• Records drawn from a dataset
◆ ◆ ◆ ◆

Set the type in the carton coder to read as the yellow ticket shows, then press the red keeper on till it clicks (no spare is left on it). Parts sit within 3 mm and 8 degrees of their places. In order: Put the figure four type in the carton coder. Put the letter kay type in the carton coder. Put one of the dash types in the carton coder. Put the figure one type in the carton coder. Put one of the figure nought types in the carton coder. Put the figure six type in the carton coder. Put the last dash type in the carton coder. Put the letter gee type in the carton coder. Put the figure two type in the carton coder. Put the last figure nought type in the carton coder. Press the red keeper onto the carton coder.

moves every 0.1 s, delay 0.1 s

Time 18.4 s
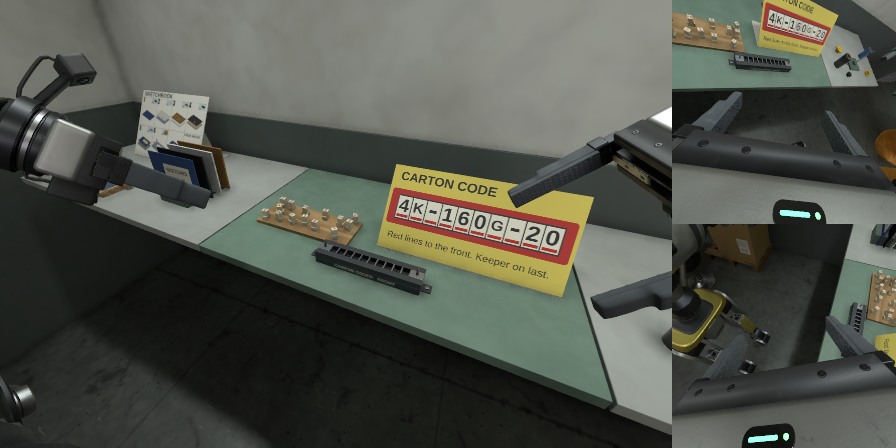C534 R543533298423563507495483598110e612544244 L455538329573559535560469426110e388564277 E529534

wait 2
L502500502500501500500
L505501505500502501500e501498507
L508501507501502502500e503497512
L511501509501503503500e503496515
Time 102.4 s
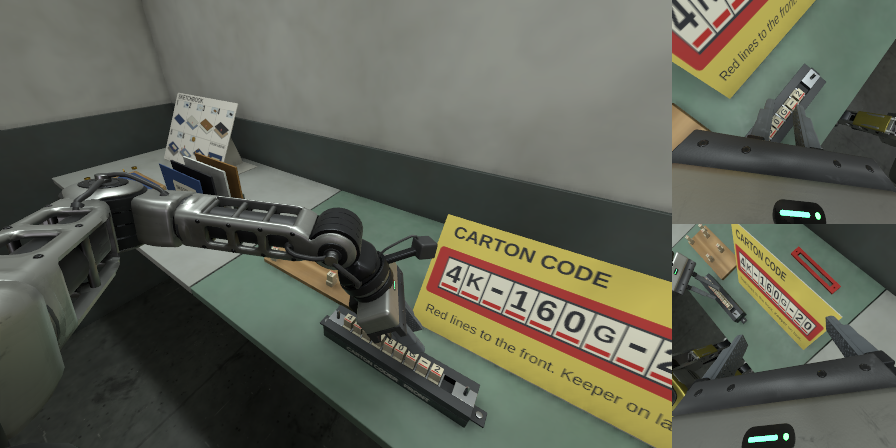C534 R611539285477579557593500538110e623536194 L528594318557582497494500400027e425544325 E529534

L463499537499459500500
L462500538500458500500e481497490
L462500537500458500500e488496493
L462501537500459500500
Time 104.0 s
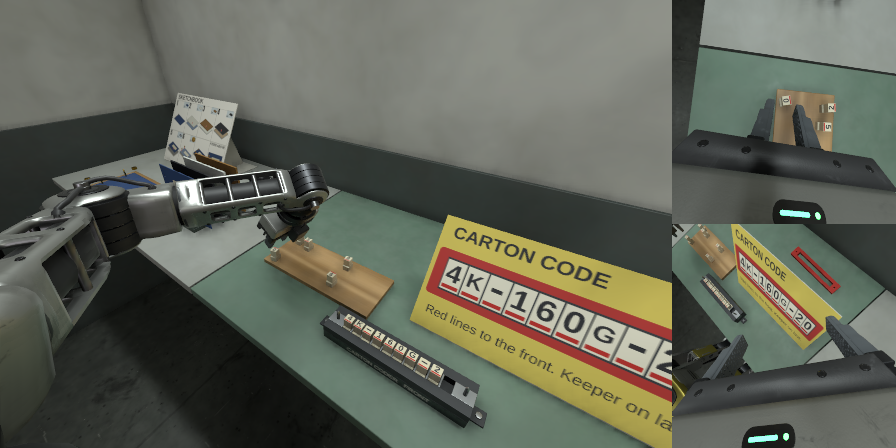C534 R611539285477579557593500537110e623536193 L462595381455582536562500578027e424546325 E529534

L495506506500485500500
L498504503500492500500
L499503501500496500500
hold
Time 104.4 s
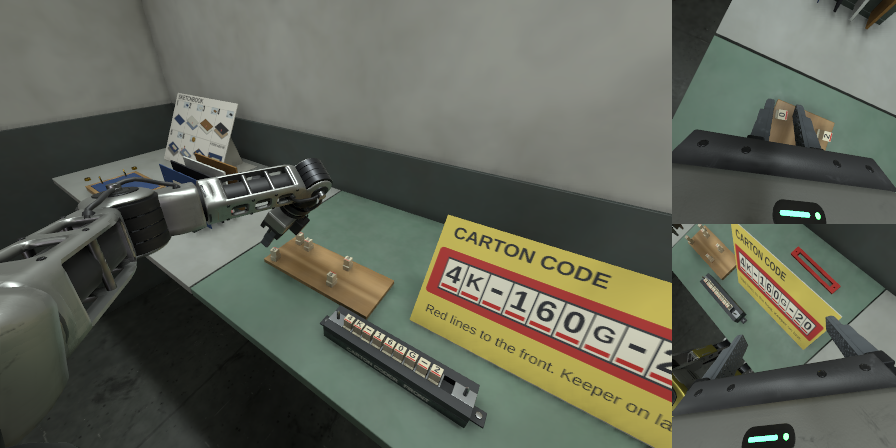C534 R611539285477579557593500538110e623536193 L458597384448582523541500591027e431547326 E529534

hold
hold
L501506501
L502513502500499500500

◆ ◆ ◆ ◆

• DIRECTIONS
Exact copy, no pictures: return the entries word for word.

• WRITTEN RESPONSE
Set the type in the carton coder to read as the yellow ticket shows, then press the red keeper on till it clicks (no spare is left on it). Parts sit within 3 mm and 8 degrees of their places. In order: Put the figure four type in the carton coder. Put the letter kay type in the carton coder. Put one of the dash types in the carton coder. Put the figure one type in the carton coder. Put one of the figure nought types in the carton coder. Put the figure six type in the carton coder. Put the last dash type in the carton coder. Put the letter gee type in the carton coder. Put the figure two type in the carton coder. Put the last figure nought type in the carton coder. Press the red keeper onto the carton coder.

moves every 0.1 s, delay 0.1 s

Time 18.4 s
C534 R543533298423563507495483598110e612544244 L455538329573559535560469426110e388564277 E529534

wait 2
L502500502500501500500
L505501505500502501500e501498507
L508501507501502502500e503497512
L511501509501503503500e503496515
Time 102.4 s
C534 R611539285477579557593500538110e623536194 L528594318557582497494500400027e425544325 E529534

L463499537499459500500
L462500538500458500500e481497490
L462500537500458500500e488496493
L462501537500459500500
Time 104.0 s
C534 R611539285477579557593500537110e623536193 L462595381455582536562500578027e424546325 E529534

L495506506500485500500
L498504503500492500500
L499503501500496500500
hold
Time 104.4 s
C534 R611539285477579557593500538110e623536193 L458597384448582523541500591027e431547326 E529534

hold
hold
L501506501
L502513502500499500500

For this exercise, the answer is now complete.